Controlled Unclassified Information - Handling, Storage and Controlling Access to Areas where CUI is Processed or Maintained

Overview

Finding IDVersionRule IDIA ControlsSeverity
V-245845IS-16.02.03SV-245845r1226309_rule-medium
Description
Failure to handle CUI in an approved manner can result in the loss or compromise of sensitive information. REFERENCES: Executive Order 13556, Controlled Unclassified Information (CUI) The Information Security Oversight Office (ISOO): https://www.archives.gov/cui CJCSI 6510.01F, INFORMATION ASSURANCE (IA) AND SUPPORT TO COMPUTER NETWORK DEFENSE (CND); Enclosure C, paragraph 25.d. NIST Special Publication 800-53 (SP 800-53), Controls: MP-4 and PE-3. DOD Manual 5200.01, Volume 3, 24 February 2012, SUBJECT: DOD Information Security Program: Protection of Classified Information; Enclosure 7, paragraph 13.f.

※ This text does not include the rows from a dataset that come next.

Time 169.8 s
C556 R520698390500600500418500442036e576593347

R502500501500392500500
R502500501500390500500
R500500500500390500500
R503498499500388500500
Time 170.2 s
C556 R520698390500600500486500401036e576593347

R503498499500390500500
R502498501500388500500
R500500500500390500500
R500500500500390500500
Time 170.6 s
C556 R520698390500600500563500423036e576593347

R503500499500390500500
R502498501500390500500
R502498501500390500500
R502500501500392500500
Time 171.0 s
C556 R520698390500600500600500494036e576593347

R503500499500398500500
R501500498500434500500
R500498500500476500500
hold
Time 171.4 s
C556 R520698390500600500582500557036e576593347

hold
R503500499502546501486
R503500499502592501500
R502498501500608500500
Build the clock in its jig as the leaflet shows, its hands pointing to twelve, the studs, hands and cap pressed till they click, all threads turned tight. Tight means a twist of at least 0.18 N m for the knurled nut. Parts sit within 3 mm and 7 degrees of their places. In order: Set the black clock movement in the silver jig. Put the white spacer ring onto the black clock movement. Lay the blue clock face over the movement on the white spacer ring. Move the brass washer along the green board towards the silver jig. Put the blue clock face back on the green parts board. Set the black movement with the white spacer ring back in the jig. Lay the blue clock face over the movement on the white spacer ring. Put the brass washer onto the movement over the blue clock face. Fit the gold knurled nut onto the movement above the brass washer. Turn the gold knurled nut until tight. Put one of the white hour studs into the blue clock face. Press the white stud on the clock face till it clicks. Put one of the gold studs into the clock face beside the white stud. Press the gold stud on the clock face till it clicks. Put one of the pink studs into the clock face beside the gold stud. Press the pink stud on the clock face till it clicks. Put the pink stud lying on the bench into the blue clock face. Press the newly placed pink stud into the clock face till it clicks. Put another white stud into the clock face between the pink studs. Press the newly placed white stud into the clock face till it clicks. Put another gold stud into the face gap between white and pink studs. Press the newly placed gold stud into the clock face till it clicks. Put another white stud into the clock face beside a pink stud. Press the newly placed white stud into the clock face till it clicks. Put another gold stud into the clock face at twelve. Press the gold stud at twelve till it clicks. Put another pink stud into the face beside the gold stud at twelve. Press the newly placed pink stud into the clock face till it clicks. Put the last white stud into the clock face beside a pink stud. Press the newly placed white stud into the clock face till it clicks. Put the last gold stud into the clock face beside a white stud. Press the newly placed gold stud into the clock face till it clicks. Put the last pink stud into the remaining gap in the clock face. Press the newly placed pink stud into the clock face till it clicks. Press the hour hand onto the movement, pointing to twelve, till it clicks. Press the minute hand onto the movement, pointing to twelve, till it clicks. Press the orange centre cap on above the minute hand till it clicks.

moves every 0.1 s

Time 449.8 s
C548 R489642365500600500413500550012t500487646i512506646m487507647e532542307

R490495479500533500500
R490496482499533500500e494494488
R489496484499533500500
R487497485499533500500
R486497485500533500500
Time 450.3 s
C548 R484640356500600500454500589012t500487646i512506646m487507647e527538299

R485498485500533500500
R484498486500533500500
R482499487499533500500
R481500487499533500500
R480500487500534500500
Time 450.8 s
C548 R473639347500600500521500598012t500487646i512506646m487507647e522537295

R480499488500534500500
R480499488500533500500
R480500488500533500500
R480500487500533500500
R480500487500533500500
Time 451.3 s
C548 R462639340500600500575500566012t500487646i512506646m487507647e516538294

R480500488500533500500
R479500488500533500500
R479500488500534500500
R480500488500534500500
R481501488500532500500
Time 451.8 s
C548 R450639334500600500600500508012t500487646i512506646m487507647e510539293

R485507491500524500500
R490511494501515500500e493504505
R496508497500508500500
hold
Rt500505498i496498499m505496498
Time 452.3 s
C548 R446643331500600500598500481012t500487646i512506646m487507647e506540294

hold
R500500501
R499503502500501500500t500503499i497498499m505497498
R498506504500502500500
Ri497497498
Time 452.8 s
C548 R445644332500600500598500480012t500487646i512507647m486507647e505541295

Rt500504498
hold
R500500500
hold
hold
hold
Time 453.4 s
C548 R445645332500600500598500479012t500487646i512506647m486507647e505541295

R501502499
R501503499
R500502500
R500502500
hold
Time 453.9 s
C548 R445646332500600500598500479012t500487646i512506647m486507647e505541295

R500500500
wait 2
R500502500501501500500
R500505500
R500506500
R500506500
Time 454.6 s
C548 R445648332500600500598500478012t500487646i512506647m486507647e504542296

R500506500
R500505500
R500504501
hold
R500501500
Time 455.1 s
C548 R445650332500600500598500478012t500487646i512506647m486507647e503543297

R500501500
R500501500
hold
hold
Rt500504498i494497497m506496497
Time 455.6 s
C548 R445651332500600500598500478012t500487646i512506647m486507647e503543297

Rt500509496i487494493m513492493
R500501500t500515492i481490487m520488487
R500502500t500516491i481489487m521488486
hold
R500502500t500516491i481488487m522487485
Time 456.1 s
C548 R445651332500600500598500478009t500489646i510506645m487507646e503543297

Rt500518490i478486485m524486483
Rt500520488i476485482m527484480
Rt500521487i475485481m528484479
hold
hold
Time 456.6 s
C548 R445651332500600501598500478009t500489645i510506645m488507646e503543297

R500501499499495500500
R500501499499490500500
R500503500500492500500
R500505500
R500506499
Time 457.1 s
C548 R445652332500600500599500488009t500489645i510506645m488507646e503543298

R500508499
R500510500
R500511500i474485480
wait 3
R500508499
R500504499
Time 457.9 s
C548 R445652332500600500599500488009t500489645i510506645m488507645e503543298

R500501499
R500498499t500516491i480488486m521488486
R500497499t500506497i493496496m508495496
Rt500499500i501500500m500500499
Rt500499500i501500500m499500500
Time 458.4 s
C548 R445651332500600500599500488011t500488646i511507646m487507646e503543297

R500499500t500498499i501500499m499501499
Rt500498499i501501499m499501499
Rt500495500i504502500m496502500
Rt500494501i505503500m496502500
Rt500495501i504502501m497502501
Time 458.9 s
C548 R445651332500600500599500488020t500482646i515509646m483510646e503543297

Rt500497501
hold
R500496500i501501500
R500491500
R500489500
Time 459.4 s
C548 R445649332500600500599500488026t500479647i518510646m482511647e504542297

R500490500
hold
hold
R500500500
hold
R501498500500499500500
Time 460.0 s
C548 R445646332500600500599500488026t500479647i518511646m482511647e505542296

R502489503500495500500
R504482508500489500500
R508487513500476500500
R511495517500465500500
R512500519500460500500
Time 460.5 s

DODI 5200.48 Controlled Unclassified Information (CUI) 32 CFR 117 and 32 CFR 2001 and 2003 as well as DOD Manual 5220.32 Volume 1
STIGDate
Traditional Security Checklist2026-06-17

Details

Check Text (C-245845r1226309_chk)

1. During working hours, reasonable steps shall be taken to minimize the risk of access by unauthorized personnel. This would include things like placing cover sheets on CUI documents and allowing unescorted access to areas where CUI (documents and AIS storage media) is processed/handled to only those persons with at least a favorably adjudicated National Agency Check (NAC). 2. After working hours, CUI information (documents and removable media) may be stored in unlocked containers, desks, or cabinets if government or government-contract building security is provided. If such building security is not provided or is deemed inadequate, the information (documents and removable media) must be stored in locked desks, file cabinets, bookcases, locked rooms, etc. In all cases, CUI documents must be placed out of sight during nonworking hours. While not required, recommending implementation of a clean desk policy would be appropriate. 3. Unescorted access to computer rooms or areas containing major items of AIS equipment processing CUI information (servers and network components) must only be granted to persons with at least a favorable NAC. All others must be physically escorted. Access control measures such as reception personnel, guards, keyed locks, cipher locks, or automated access control systems may be used to control access to such areas. TACTICAL ENVIRONMENT: The check is applicable for fixed (established) tactical processing environments where procedural documents (SOPs) should be in place. Not applicable to a field/mobile environment.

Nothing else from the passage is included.